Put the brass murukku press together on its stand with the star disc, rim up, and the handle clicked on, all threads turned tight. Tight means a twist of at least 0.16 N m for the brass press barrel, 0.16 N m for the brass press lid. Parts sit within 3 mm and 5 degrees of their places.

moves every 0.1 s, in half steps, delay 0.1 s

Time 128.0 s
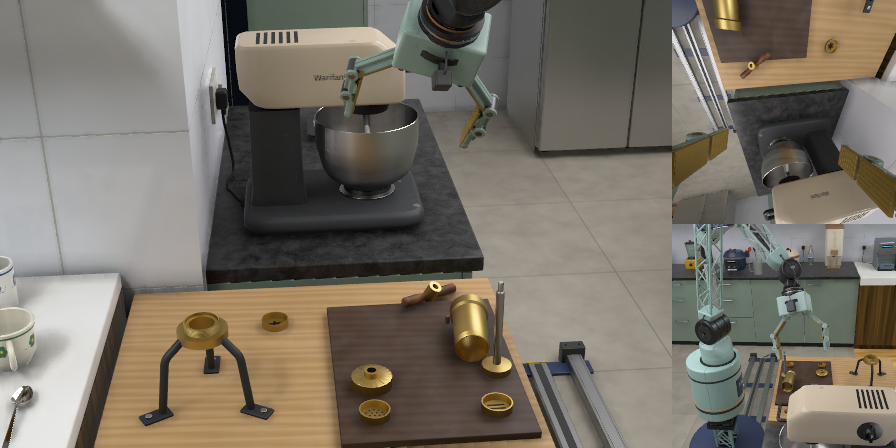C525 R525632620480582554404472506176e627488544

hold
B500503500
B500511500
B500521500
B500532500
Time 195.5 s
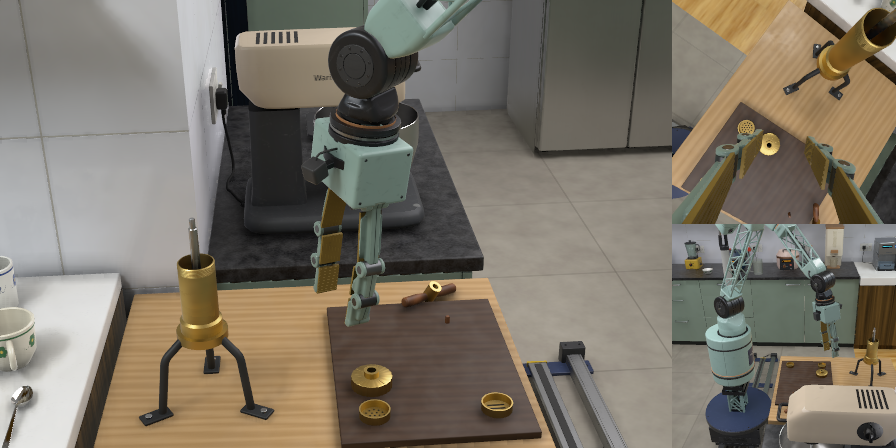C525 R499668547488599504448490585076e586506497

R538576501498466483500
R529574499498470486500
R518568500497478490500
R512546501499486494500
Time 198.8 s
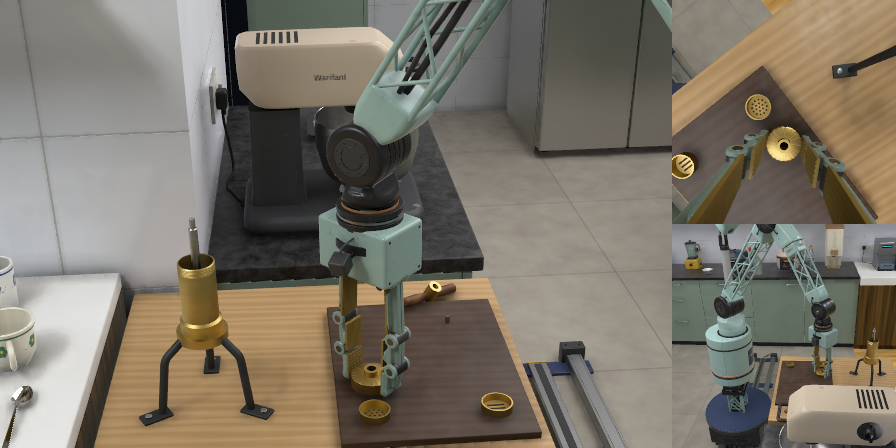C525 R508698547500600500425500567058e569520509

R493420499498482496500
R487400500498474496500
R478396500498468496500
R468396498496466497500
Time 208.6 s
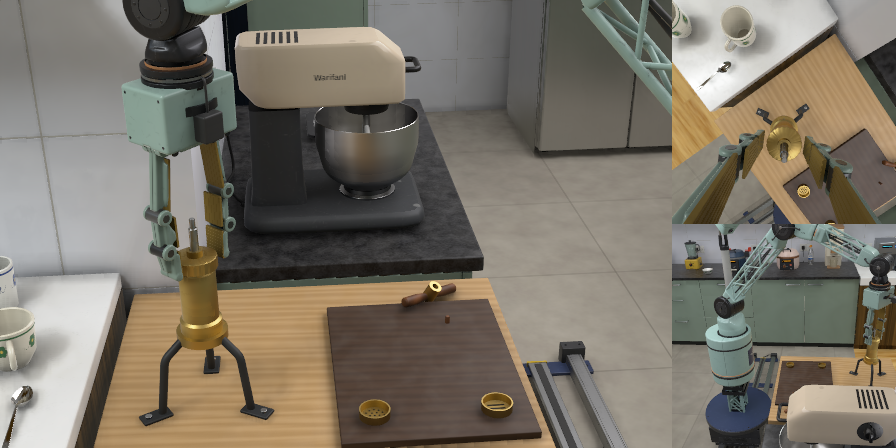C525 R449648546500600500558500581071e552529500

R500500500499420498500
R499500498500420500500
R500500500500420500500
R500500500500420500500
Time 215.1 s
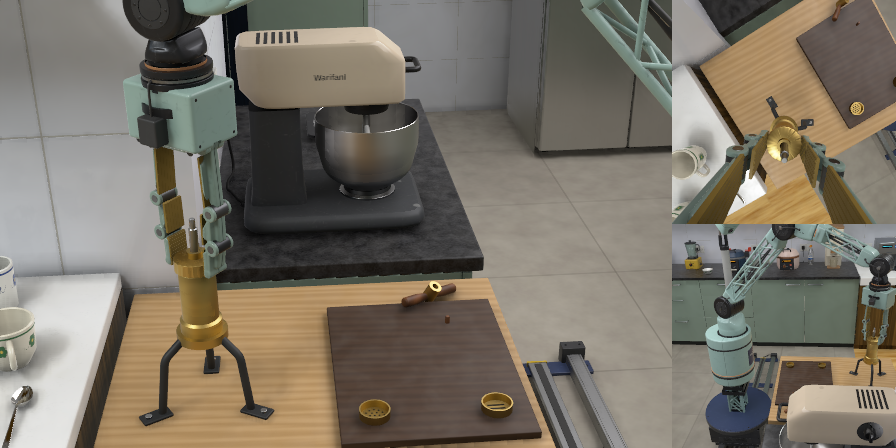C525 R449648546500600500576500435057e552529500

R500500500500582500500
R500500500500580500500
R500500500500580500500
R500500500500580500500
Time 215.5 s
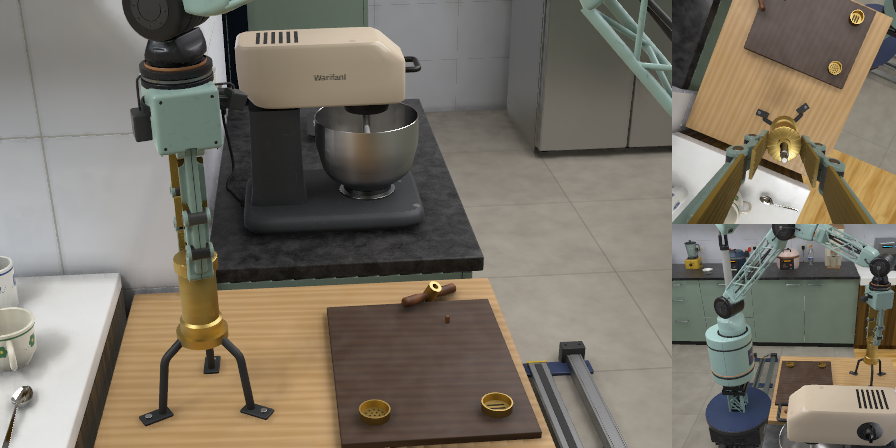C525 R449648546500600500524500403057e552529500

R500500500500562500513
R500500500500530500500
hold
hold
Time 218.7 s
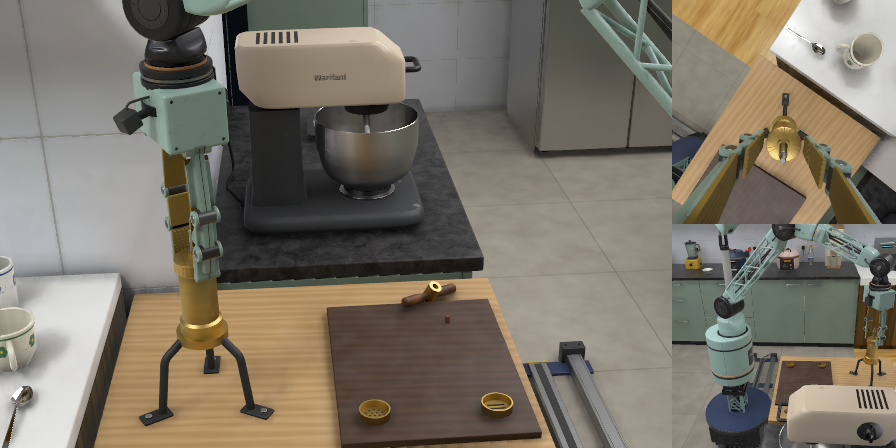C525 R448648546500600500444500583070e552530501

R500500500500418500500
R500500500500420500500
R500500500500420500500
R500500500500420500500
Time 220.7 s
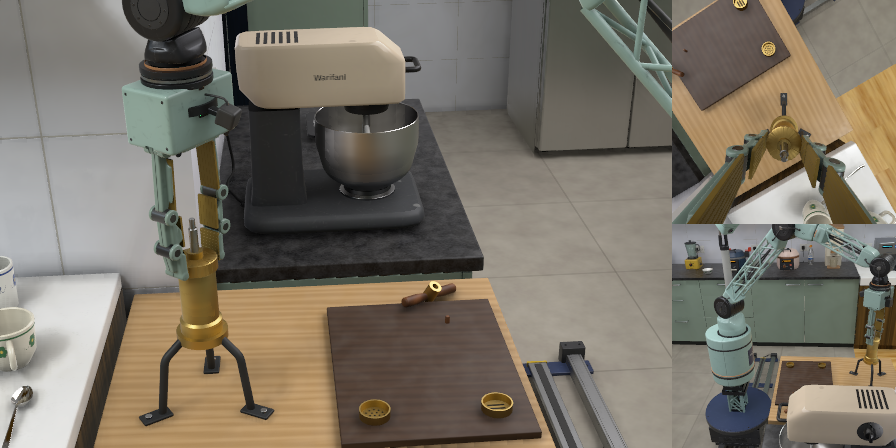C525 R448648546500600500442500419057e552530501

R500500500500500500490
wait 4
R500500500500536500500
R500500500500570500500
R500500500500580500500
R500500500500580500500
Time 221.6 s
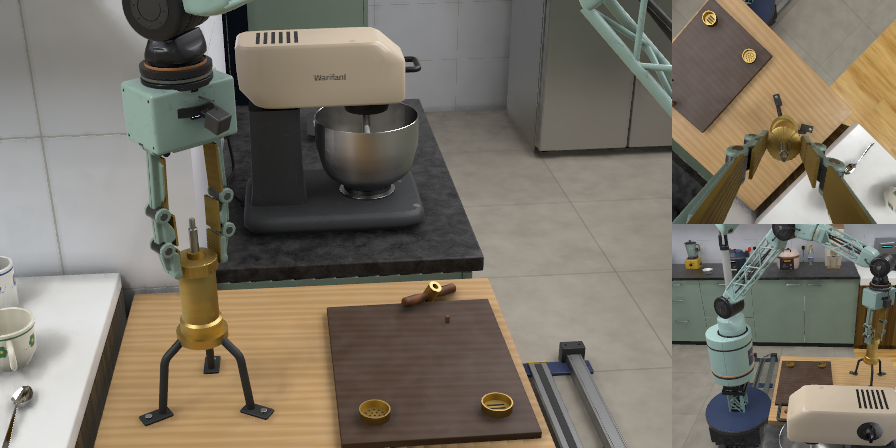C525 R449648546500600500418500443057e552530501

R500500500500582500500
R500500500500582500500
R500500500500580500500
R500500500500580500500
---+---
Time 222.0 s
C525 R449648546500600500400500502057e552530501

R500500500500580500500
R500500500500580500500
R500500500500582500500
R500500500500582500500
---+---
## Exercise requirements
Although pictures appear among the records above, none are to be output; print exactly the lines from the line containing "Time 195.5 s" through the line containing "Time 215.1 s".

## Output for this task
Time 195.5 s
C525 R499668547488599504448490585076e586506497

R538576501498466483500
R529574499498470486500
R518568500497478490500
R512546501499486494500
Time 198.8 s
C525 R508698547500600500425500567058e569520509

R493420499498482496500
R487400500498474496500
R478396500498468496500
R468396498496466497500
Time 208.6 s
C525 R449648546500600500558500581071e552529500

R500500500499420498500
R499500498500420500500
R500500500500420500500
R500500500500420500500
Time 215.1 s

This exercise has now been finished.